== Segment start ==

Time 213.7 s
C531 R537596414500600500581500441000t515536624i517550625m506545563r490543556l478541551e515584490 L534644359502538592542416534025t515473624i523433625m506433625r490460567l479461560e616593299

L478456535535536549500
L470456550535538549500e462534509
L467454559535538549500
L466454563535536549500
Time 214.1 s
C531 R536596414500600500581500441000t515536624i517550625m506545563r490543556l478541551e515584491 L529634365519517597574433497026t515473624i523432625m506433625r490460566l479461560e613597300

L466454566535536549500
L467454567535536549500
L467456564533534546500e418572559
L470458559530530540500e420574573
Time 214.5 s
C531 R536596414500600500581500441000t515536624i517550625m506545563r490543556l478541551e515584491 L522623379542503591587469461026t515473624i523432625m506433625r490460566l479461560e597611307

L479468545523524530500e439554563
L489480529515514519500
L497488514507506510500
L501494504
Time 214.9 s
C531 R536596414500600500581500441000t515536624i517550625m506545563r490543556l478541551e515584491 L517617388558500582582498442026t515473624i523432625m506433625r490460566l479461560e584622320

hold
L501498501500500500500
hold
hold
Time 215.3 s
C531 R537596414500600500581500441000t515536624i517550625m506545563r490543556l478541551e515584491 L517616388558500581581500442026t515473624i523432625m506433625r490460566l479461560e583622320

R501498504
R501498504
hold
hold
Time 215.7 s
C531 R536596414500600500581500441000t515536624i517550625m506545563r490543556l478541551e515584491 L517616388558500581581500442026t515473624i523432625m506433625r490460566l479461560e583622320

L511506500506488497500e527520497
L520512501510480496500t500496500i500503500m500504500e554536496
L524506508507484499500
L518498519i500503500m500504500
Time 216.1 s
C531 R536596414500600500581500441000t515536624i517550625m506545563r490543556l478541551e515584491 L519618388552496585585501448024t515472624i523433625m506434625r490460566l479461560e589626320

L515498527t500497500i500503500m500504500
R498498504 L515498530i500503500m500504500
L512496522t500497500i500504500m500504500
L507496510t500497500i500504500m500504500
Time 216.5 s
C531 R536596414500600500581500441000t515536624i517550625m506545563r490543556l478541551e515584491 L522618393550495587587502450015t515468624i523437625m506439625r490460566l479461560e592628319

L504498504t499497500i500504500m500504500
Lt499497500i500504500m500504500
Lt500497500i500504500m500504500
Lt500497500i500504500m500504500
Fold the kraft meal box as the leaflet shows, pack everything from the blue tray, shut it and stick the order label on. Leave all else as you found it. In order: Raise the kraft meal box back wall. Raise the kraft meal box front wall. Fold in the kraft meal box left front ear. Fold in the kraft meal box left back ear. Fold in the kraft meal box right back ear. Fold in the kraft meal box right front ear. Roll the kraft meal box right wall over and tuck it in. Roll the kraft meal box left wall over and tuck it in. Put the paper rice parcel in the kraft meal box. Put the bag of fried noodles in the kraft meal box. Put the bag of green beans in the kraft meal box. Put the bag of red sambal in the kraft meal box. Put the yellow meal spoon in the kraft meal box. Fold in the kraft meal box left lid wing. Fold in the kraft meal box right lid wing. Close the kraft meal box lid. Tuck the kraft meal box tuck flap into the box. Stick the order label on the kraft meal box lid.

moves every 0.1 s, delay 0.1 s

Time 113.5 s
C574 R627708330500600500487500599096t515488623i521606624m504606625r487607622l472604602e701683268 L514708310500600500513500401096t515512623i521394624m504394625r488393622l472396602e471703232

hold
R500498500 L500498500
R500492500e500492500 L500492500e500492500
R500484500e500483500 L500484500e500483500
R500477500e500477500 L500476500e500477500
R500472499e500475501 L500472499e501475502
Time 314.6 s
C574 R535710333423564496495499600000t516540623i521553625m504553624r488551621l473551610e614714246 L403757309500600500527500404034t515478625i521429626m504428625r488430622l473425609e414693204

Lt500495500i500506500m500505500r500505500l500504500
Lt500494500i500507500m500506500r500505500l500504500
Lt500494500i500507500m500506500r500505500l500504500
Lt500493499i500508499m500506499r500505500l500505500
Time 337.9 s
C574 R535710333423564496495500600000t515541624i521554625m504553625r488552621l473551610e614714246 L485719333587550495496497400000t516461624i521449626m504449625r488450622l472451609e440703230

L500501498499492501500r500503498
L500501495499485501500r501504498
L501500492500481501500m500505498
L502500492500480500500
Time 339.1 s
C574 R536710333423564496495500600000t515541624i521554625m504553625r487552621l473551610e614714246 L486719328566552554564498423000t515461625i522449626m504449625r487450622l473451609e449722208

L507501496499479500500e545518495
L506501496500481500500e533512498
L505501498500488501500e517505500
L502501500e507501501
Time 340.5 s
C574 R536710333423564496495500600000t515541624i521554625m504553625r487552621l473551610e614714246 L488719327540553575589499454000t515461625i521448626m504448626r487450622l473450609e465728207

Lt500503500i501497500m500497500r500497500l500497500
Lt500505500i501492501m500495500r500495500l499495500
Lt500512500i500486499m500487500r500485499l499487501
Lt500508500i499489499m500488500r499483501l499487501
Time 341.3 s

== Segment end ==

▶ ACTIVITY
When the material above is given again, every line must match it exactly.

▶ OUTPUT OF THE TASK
Time 213.7 s
C531 R537596414500600500581500441000t515536624i517550625m506545563r490543556l478541551e515584490 L534644359502538592542416534025t515473624i523433625m506433625r490460567l479461560e616593299

L478456535535536549500
L470456550535538549500e462534509
L467454559535538549500
L466454563535536549500
Time 214.1 s
C531 R536596414500600500581500441000t515536624i517550625m506545563r490543556l478541551e515584491 L529634365519517597574433497026t515473624i523432625m506433625r490460566l479461560e613597300

L466454566535536549500
L467454567535536549500
L467456564533534546500e418572559
L470458559530530540500e420574573
Time 214.5 s
C531 R536596414500600500581500441000t515536624i517550625m506545563r490543556l478541551e515584491 L522623379542503591587469461026t515473624i523432625m506433625r490460566l479461560e597611307

L479468545523524530500e439554563
L489480529515514519500
L497488514507506510500
L501494504
Time 214.9 s
C531 R536596414500600500581500441000t515536624i517550625m506545563r490543556l478541551e515584491 L517617388558500582582498442026t515473624i523432625m506433625r490460566l479461560e584622320

hold
L501498501500500500500
hold
hold
Time 215.3 s
C531 R537596414500600500581500441000t515536624i517550625m506545563r490543556l478541551e515584491 L517616388558500581581500442026t515473624i523432625m506433625r490460566l479461560e583622320

R501498504
R501498504
hold
hold
Time 215.7 s
C531 R536596414500600500581500441000t515536624i517550625m506545563r490543556l478541551e515584491 L517616388558500581581500442026t515473624i523432625m506433625r490460566l479461560e583622320

L511506500506488497500e527520497
L520512501510480496500t500496500i500503500m500504500e554536496
L524506508507484499500
L518498519i500503500m500504500
Time 216.1 s
C531 R536596414500600500581500441000t515536624i517550625m506545563r490543556l478541551e515584491 L519618388552496585585501448024t515472624i523433625m506434625r490460566l479461560e589626320

L515498527t500497500i500503500m500504500
R498498504 L515498530i500503500m500504500
L512496522t500497500i500504500m500504500
L507496510t500497500i500504500m500504500
Time 216.5 s
C531 R536596414500600500581500441000t515536624i517550625m506545563r490543556l478541551e515584491 L522618393550495587587502450015t515468624i523437625m506439625r490460566l479461560e592628319

L504498504t499497500i500504500m500504500
Lt499497500i500504500m500504500
Lt500497500i500504500m500504500
Lt500497500i500504500m500504500
Fold the kraft meal box as the leaflet shows, pack everything from the blue tray, shut it and stick the order label on. Leave all else as you found it. In order: Raise the kraft meal box back wall. Raise the kraft meal box front wall. Fold in the kraft meal box left front ear. Fold in the kraft meal box left back ear. Fold in the kraft meal box right back ear. Fold in the kraft meal box right front ear. Roll the kraft meal box right wall over and tuck it in. Roll the kraft meal box left wall over and tuck it in. Put the paper rice parcel in the kraft meal box. Put the bag of fried noodles in the kraft meal box. Put the bag of green beans in the kraft meal box. Put the bag of red sambal in the kraft meal box. Put the yellow meal spoon in the kraft meal box. Fold in the kraft meal box left lid wing. Fold in the kraft meal box right lid wing. Close the kraft meal box lid. Tuck the kraft meal box tuck flap into the box. Stick the order label on the kraft meal box lid.

moves every 0.1 s, delay 0.1 s

Time 113.5 s
C574 R627708330500600500487500599096t515488623i521606624m504606625r487607622l472604602e701683268 L514708310500600500513500401096t515512623i521394624m504394625r488393622l472396602e471703232

hold
R500498500 L500498500
R500492500e500492500 L500492500e500492500
R500484500e500483500 L500484500e500483500
R500477500e500477500 L500476500e500477500
R500472499e500475501 L500472499e501475502
Time 314.6 s
C574 R535710333423564496495499600000t516540623i521553625m504553624r488551621l473551610e614714246 L403757309500600500527500404034t515478625i521429626m504428625r488430622l473425609e414693204

Lt500495500i500506500m500505500r500505500l500504500
Lt500494500i500507500m500506500r500505500l500504500
Lt500494500i500507500m500506500r500505500l500504500
Lt500493499i500508499m500506499r500505500l500505500
Time 337.9 s
C574 R535710333423564496495500600000t515541624i521554625m504553625r488552621l473551610e614714246 L485719333587550495496497400000t516461624i521449626m504449625r488450622l472451609e440703230

L500501498499492501500r500503498
L500501495499485501500r501504498
L501500492500481501500m500505498
L502500492500480500500
Time 339.1 s
C574 R536710333423564496495500600000t515541624i521554625m504553625r487552621l473551610e614714246 L486719328566552554564498423000t515461625i522449626m504449625r487450622l473451609e449722208

L507501496499479500500e545518495
L506501496500481500500e533512498
L505501498500488501500e517505500
L502501500e507501501
Time 340.5 s
C574 R536710333423564496495500600000t515541624i521554625m504553625r487552621l473551610e614714246 L488719327540553575589499454000t515461625i521448626m504448626r487450622l473450609e465728207

Lt500503500i501497500m500497500r500497500l500497500
Lt500505500i501492501m500495500r500495500l499495500
Lt500512500i500486499m500487500r500485499l499487501
Lt500508500i499489499m500488500r499483501l499487501
Time 341.3 s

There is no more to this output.